In order to prevent removing many neurons in the first few layers, and to retain enough information for the remaining ones, a small weight is assigned to the first few layers and a larger weight for the others. A neuron is removed when its parameters are nulled by the end of the training process. Although the experimental results showed that the proposed approach can reduce the number of neurons by up to 80%, this algorithm trains a new model from scratch for each new input instance, which yields high time complexity. Another pruning strategy to drop neurons from a pre-trained CNN model is depicted in [34]. It interleaves greedy search for the neurons to be pruned through backpropagation fine-tuning. More specifically, the search for the neurons to be pruned is formulated as an optimization problem based on the Taylor expansion approach [34], which aims at finding a pruned model equivalent to the original complete one. Therefore, the algorithm in [34] minimizes the difference between the accuracies of both models, the original and the pruned models. This results in pruning neurons, where the parameters have almost a flat gradient of the log-likelihood cost function with respect to the extracted features. As it can be noticed, this algorithm is extremely time consuming, since it repeatedly trains the network until convergence, measures the performance of the model, solves the optimization problem using the Taylor expansion approximation, conducts fine tuning, and prunes neurons. In addition, the number of pruned neurons is small and yields minimal change on the original architecture.
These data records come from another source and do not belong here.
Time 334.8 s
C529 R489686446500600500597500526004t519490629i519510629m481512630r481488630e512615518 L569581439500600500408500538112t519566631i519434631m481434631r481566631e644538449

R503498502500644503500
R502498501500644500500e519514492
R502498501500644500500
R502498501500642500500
An Adaptive Supervised Learning Algorithm (AdaNet) in which the network architecture is learned while training the learned model is outlined in [23]. AdaNet starts with a plain linear model and iteratively adds extra layers and units. In particular, at each iteration, two candidate subnetworks are generated randomly: one with the same depth as the current network and another one layer deeper. Then, AdaNet augments the current neural network with the subnetwork that has the lower sum of surrogates of the empirical error and a norm-1 based regularization term. It is important to note that the neurons of previously learned subnetworks can serve as input to the newly learned subnetwork. Thus, the newly added deeper subnetwork can exploit previously learned embedding.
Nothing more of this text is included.